The process described in this quickstart is called pseudonymization (or tokenization). In this process, Cloud DLP uses a cryptographic key to convert (de-identify) sensitive text into a token. In order to restore (re-identify) that text, you need the cryptographic key that you used during de-identification and the token.

Cloud DLP supports both reversible and non-reversible cryptographic methods. In order to re-identify content, you need to choose a reversible method.

The cryptographic method described here is called deterministic encryption using AES-SIV (Advanced Encryption Standard in Synthetic Initialization Vector mode).

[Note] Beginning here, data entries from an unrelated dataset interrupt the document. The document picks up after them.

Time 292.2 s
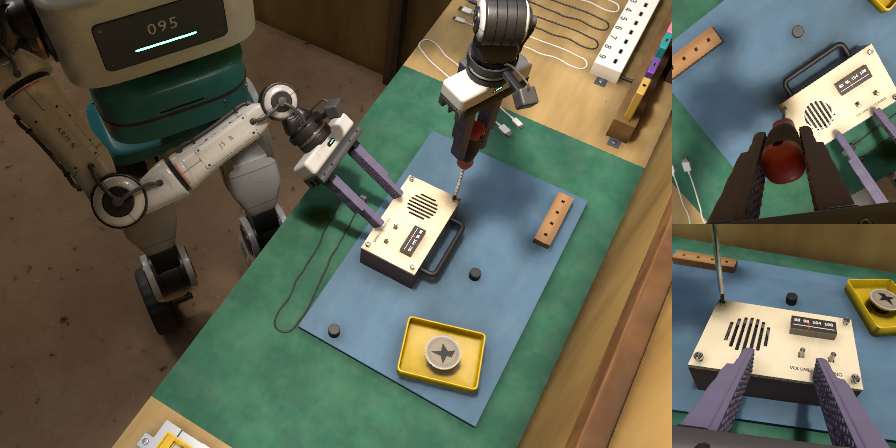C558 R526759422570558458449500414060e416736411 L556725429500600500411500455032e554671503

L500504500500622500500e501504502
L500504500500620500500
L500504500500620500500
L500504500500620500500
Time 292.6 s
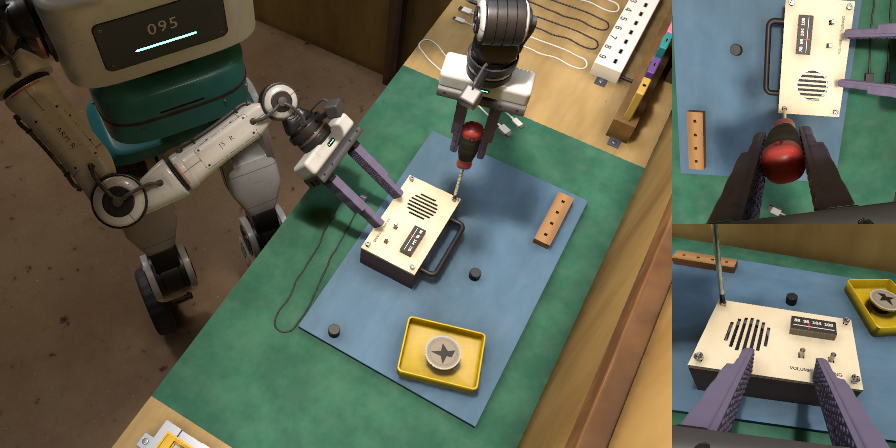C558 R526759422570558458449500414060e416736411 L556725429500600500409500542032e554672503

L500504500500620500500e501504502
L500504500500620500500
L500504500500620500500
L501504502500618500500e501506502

We recommend this among all the reversible cryptographic methods that Cloud DLP supports, because it provides the highest level of security.

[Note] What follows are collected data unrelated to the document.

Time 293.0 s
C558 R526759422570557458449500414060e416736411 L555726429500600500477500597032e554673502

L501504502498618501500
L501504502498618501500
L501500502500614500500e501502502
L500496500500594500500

You can complete the steps in this topic in 10 to 20 minutes, not including the Before you begin steps.

Before you begin

  1. Sign in to your Google Cloud account. If you're new to Google Cloud, create an account to evaluate how our products perform in real-world scenarios. New customers also get $300 in free credits to run, test, and deploy workloads.
  2. In the Google Cloud Console, on the project selector page, select or create a Google Cloud project.

    Go to project selector

  3. Make sure that billing is enabled for your Cloud project. Learn how to confirm that billing is enabled for your project.

  4. Enable the Cloud DLP and Cloud KMS APIs.

    Enable the APIs

  5. Create a service account:

    1. In the Cloud Console, go to the Create service account page.

      Go to Create service account
    2. Select a project.
    3. In the Service account name field, enter a name. The Cloud Console fills in the Service account ID field based on this name.

      In the Service account description field, enter a description. For example, Service account for quickstart.

    4. Click Create.
    5. Click the Select a role field.

      Under Quick access, click Basic, then click Owner.

    6. Click Continue.
    7. Click Done to finish creating the service account.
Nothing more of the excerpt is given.